NZ's aid policy is in dire need of review. Despite our obligations to the UN's Millenium Development Goals that state we must set aside 0.8% of our GDP for foreign aid, New Zealand contributes a shameful 0.35% (and even this is a high-water mark, and vast improvement on previous years). And too often, New Zealand contributes only to short term projects, allowing aid-recieving governments to see aid as a one-off sweetener to their domestic budget rather than a long-term source of income that they can use to make extensive and badly needed infrastructural reforms. But despite this, NZAID has over the last decade transformed itself into an organisation that is adept at providing aid with is effective, humanitarian and easily harmonised into indigenous policy-making. That's why it is a shame that the stated goal of McCully's review is to reinvent the wheel, and demand that the only good aid is aid that advances NZ's economic, diplomatic and security agenda. It represents a step backward for New Zealand's international reputation as a good moral international citizen. And it represents a giant leap backward for the lives of the South Pacific's most poorest people. It must be abandoned.

Alex

2 comments:

Will said...

I think that aid is far less successful at eliminating poverty than most people like to think. It is hard to resist the calls for money - people are dying, what are you going to do about it? But aid destroys markets. Imagine if you produce food in a country which receives aid. Why would people buy your food (and thus, feed the economy) when they can get it for free?
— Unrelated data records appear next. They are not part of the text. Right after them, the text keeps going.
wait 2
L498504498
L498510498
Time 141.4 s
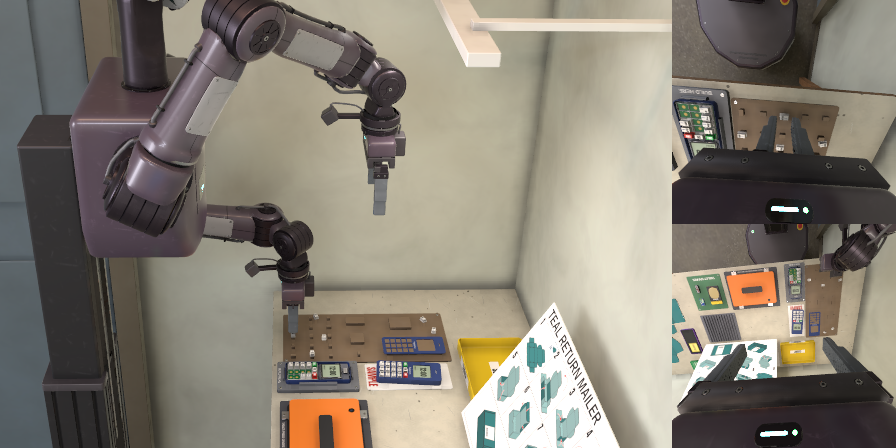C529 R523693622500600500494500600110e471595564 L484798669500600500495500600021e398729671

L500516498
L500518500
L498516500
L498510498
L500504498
http://www.spiegel.de/international/spiegel/0,1518,363663,00.html - an interesting interview with a Kenyan economist, who says, "Huge bureaucracies are financed (with the aid money), corruption and complacency are promoted, Africans are taught to be beggars and not to be independent. In addition, development aid weakens the local markets everywhere and dampens the spirit of entrepreneurship that we so desperately need. As absurd as it may sound: Development aid is one of the reasons for Africa's problems. If the West were to cancel these payments, normal Africans wouldn't even notice."

To the extent that aid is given to other countries, it should not be passed to politicians, but to the people, and it should be used to help people start businesses, not just give out free stuff. Only a long term approach will bring the end of poverty. We've tried the same approach for decades, and it hasn't worked. Time to look at the reasons why.

Alex said...

You're right. Obviously my piece was predicated on the idea that aid is useful, and is to an extent. (Don't think you'd dispute that). But its painful to listen to respected economists and general anti-poverty campaigners claim that more aid from Western goverments will be a panacea for the third worlds 'problems'.
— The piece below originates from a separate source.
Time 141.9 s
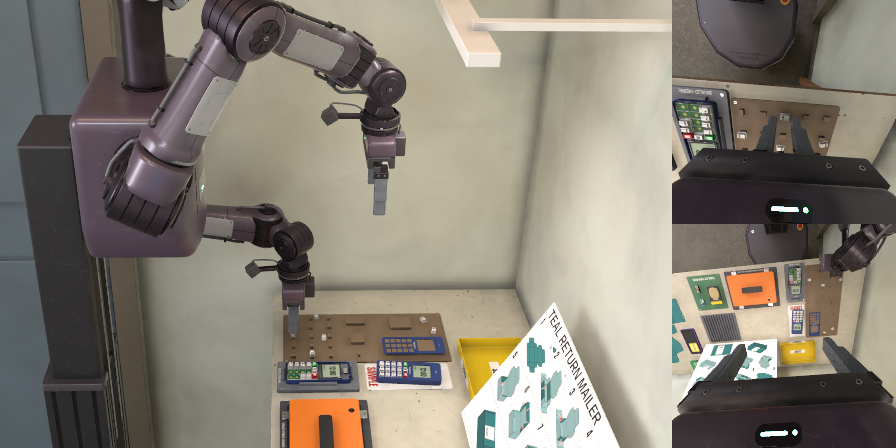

I think all the reasons that you listed for why aid can sometimes be a barrier to development are valid. On top of what you have said, giving aid money seems to suggest the root causes of a third world's states poverty are external (former imperialist system and the inequalities in the world system) rather than internal (governments are corrupt, infrastructure is dysfunctional). Aid shouldn't be a reason for third world leaders to duck their responsiblities - and you covered that well in your final paragraph. Secondly, aid shouldn't be a replacement for removing unfair protectionist barriers on 'goods that the third world can produce'. Removing the EU's Common Agricultural Policy will do far more long term good for the development of Africa than the provision of a few bags of rice each year.
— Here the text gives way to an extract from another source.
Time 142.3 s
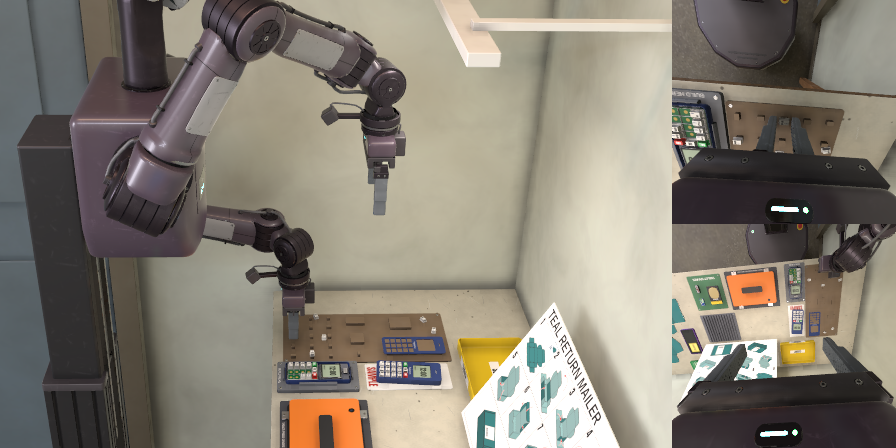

I think I've gotten away from what I originally wanted to talk about. But you are right - aid is needed to provide people with their most basic needs (and give them a chance to start a business, or get a job, or contribute to a market.) But we shouldn't be delivering aid in such a way that it stifles the long term growth of entreprenuership in an emerging market. (Woah, I sound like the Economist.)

Thanks again for the comment, its a bloody interesting issue.